Водитель морщился, но кивал невидимому диктору.
― Ах, как так можно? Страна запродана Антихристу. Отдана Русь Сатане, ― молвил вдруг он обреченно. А потом ударил ладонью по пластиковому плетению руля.
Затем, дернувшись, посмотрел в её сторону:
― Не еврейской национальности будете?
В ответ на её протяжный стон юго-восточный человек понимающе кивнул:
― Вот и я тоже не еврейской. А вот прежний Спаситель был еврей. Евреи всегда были пассионарны, а теперь... Евреи потеряли, русские потеряли... Прежний век кончился, а в новом веке пассионарности у них нет. Вы знаете, что такое «криптуха»? Или нет, вы в Третьяковской галерее были?
Наталья Александровна не ответила, но ответа и не требовалось.
― Ну, естественно, были. Помните «Троицу» Рублёва? Ну, естественно, помните. А знаете ли вы об её смысле? Вряд ли. Ведь эта икона несёт нам особую информацию, знание о тайне. Между ангелами стоит чаша Святого Грааля. На Руси она иногда ещё называется Неупиваемая Чаша. Рублёв указывал нам на значение этой чаши, и недаром жертвенная чаша у него снабжена изображением животного. Иногда кажется, что это телец, но на самом деле ― это осёл. Самое трудолюбивое животное, верьте мне, я служил на юго-востоке, в песках и пустынях служил я, защищая правду, сам того ещё не зная, что мне предначертано, и видел красоту этих ослов, которая, не будучи направлена на блуд, а направлена на движение, спасёт мир.
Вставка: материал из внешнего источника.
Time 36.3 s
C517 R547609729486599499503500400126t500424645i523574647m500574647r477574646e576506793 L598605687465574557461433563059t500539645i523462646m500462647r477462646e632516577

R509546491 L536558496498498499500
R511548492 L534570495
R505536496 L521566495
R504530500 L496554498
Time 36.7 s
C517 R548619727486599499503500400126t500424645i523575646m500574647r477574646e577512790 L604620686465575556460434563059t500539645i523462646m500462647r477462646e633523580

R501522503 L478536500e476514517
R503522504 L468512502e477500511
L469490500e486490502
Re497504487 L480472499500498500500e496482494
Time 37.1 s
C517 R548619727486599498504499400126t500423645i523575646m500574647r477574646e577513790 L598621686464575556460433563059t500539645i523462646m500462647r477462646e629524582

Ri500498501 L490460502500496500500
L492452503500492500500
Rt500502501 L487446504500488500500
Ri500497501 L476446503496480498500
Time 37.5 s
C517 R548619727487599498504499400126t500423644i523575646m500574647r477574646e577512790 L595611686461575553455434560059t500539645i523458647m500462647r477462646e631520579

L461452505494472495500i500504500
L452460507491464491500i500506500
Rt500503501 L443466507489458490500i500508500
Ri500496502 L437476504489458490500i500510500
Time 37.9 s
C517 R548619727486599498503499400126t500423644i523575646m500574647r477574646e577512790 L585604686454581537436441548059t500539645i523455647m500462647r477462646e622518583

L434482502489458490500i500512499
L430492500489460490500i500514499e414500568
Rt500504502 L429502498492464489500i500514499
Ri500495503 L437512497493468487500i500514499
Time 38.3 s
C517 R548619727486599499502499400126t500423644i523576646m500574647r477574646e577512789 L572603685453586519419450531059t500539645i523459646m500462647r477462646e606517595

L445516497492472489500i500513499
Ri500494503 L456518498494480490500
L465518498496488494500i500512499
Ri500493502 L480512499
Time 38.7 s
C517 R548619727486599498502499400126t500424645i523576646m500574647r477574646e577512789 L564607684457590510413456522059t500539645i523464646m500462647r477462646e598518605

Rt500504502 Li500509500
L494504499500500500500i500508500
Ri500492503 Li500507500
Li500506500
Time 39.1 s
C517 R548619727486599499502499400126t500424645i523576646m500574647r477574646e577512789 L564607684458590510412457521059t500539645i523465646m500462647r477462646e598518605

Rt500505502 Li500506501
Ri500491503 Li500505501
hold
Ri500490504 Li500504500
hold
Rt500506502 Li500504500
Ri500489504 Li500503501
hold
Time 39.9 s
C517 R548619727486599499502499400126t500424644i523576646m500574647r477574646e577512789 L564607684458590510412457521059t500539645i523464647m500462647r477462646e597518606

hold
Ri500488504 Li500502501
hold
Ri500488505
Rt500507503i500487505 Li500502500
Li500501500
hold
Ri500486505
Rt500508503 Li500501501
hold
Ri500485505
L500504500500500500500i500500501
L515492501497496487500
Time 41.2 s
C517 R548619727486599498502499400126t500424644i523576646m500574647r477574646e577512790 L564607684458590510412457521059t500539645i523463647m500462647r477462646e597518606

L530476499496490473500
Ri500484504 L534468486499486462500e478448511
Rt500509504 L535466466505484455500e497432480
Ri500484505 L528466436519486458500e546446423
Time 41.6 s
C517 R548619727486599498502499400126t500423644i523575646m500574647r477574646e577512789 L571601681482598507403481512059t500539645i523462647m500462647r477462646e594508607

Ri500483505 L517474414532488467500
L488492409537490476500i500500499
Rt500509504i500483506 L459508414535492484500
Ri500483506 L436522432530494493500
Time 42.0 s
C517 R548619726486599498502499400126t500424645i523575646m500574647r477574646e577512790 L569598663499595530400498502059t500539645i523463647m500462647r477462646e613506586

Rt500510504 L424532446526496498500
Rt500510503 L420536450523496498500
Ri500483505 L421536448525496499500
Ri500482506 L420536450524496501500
Наталье Александровне захотелось сказать, что... Но она одернула себя. Она вспомнила старый анекдот о сумасшедшем, что утверждал, будто его облучают инопланетяне. Когда его забрали в надлежащее место, то стали обходить соседей, и оказалось, что в комнате сверху двенадцать микроволновок с открытыми дверцами смотрят вниз. Так соседи с другого этажа боролись с пришельцем.
― Руководствуясь подсказкой Рублёва, можно найти многое, ― продолжал меж тем таксист, ― В детстве я не понимал, зачем мама меня туда так часто водит. «Видишь, Малыш (она звала меня просто «Малыш»), ― говорила она мне, ― смотри и запоминай. Нашему бы папе такую Неупиваемую Чашу.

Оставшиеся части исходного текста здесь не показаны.